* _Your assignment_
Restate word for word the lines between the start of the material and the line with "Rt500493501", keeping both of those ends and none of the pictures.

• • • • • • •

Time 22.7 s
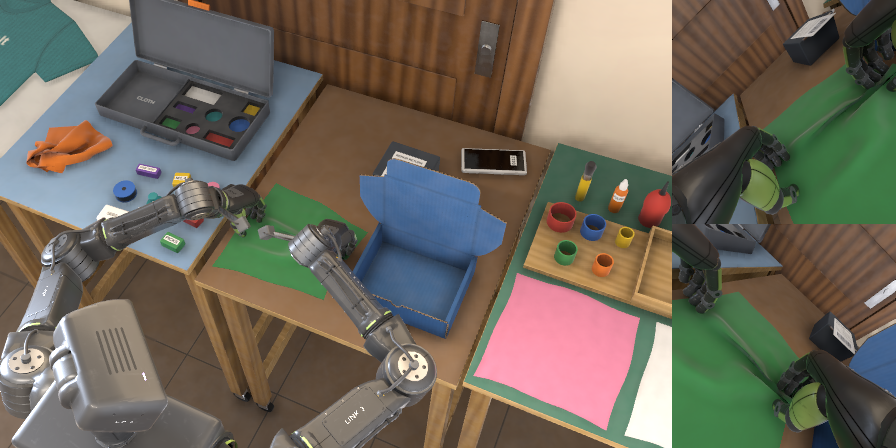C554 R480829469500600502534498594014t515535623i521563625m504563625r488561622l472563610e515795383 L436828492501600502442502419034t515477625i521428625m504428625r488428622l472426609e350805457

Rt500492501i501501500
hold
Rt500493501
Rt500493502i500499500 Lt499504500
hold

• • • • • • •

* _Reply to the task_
Time 22.7 s
C554 R480829469500600502534498594014t515535623i521563625m504563625r488561622l472563610e515795383 L436828492501600502442502419034t515477625i521428625m504428625r488428622l472426609e350805457

Rt500492501i501501500
hold
Rt500493501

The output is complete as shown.